It's just inexperience. We do this (fill Subaru cooling systems) about 3-5 times a day at my shop and this never really happens.

1. Do use a fill funnel that raises the level above the filler neck. 

2. On a cross-flow system (yours), remove the bleeder screw and fill till it pours out this port then plug it. At that point the system is pretty much full. 

3. Run the engine and once the oil has warmed (about 10 minutes), rev the engine repeatedly to 5k RPM. 

4. Continue revving the engine and also massage the upper hose to clear air pockets.

5. When you feel the left radiator tank get hot it is starting to flow. Once both hoses are hot keep running it till the fans cycle on and then back off.

6. Cap the system and fill the overflow to about 1-2" above the full mark. 

That's really all there is to it and you don't need ramps or any special equipment. This is not difficult at all. Just takes patience.

GD

Thanks a bunch! 

I'm sure it is inexperience.
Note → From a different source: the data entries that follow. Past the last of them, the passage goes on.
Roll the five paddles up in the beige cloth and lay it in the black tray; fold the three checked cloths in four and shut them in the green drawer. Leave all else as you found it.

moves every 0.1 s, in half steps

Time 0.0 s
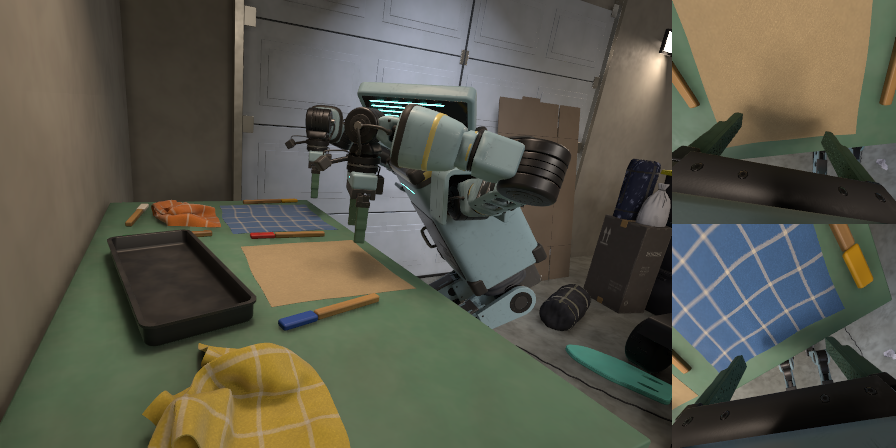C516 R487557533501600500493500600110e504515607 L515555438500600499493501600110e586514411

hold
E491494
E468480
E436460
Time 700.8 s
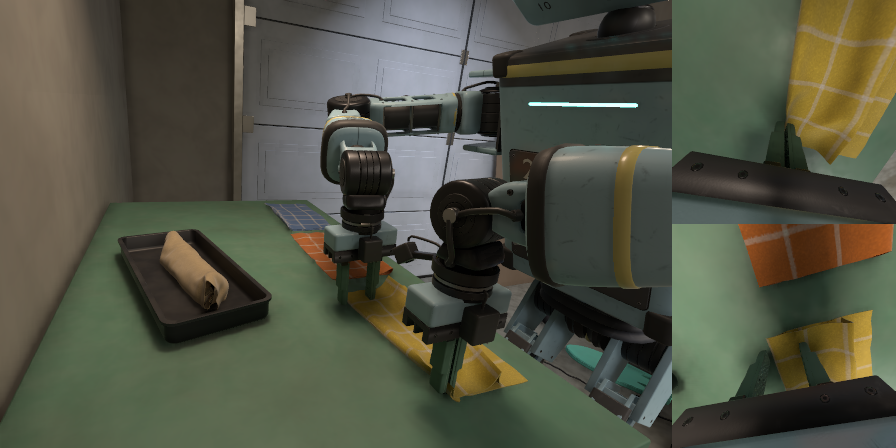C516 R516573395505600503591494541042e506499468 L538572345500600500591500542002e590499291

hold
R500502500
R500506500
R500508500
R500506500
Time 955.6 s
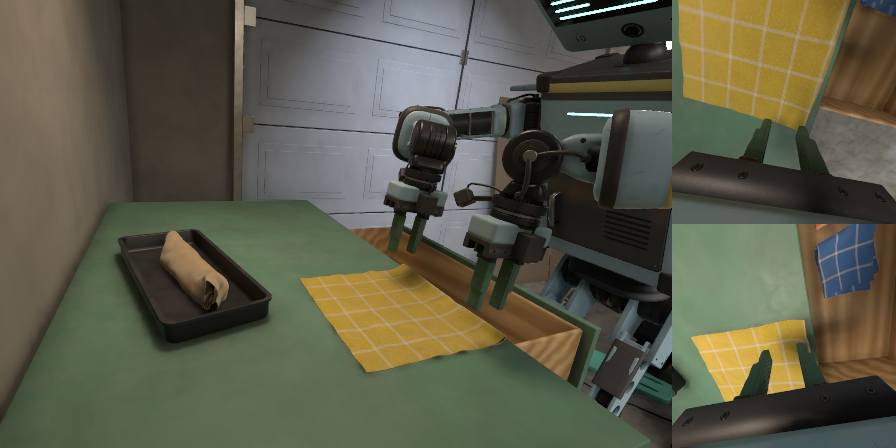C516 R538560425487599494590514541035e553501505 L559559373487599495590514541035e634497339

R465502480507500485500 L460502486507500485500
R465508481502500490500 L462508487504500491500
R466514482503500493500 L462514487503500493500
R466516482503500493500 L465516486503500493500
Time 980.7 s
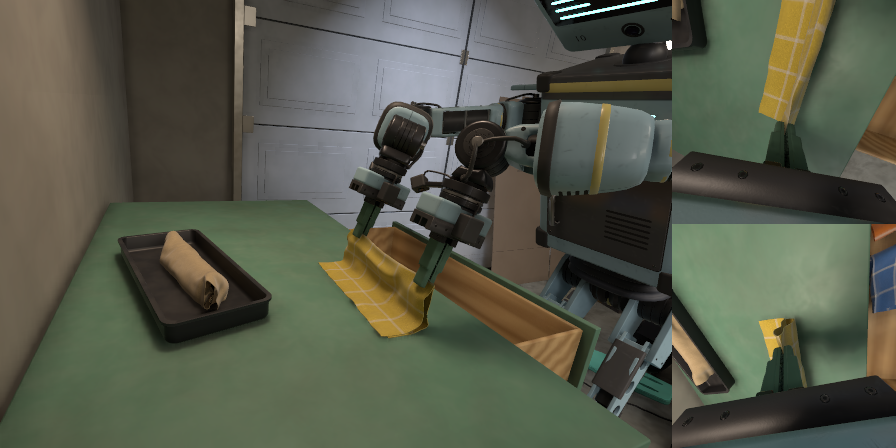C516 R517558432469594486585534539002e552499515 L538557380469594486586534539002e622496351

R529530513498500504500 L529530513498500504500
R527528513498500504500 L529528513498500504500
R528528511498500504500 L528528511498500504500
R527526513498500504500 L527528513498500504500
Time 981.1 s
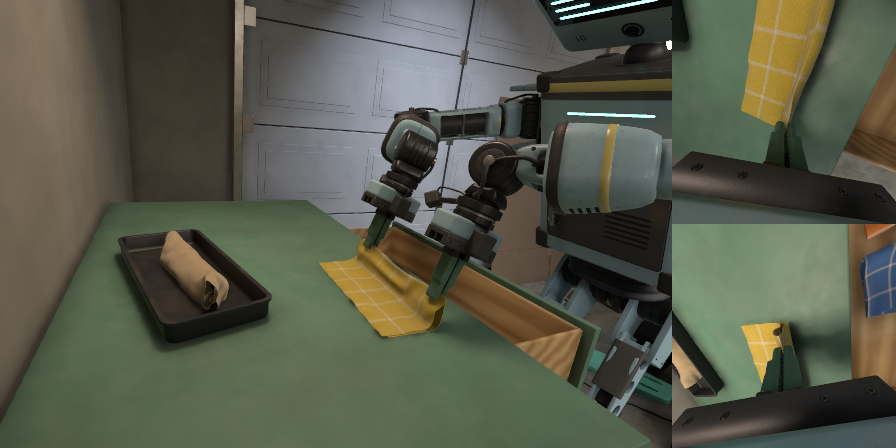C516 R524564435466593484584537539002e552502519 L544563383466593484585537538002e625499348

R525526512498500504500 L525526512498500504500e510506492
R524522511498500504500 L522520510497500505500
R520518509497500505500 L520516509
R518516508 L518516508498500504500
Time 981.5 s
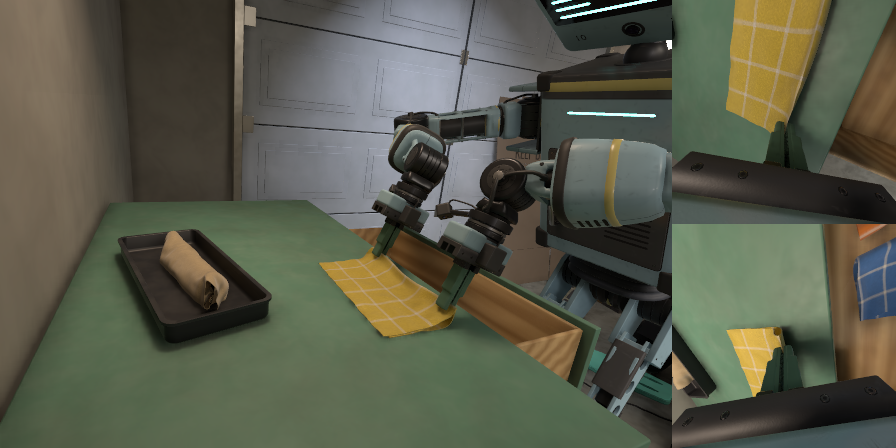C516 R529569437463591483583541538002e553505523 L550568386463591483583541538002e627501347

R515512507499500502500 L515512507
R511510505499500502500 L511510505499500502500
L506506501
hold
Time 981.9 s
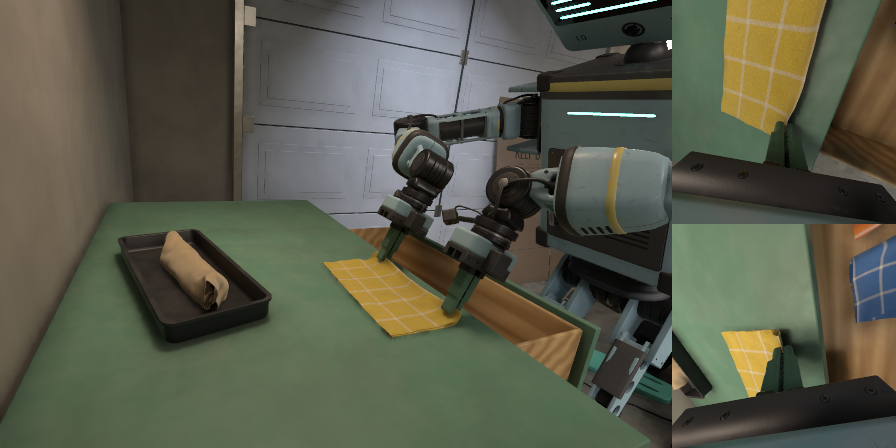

Never done the job before and although I've been working on cars for some time, I definitely still run into problems I have to ask about pretty much every time haha.

The bleeder screw is the plastic screw on the passenger side at the bottom of the radiator with the o-ring, correct? Should it flow pretty consistently, kind of like oil out of a drain plug? Or is it more of just a dribble?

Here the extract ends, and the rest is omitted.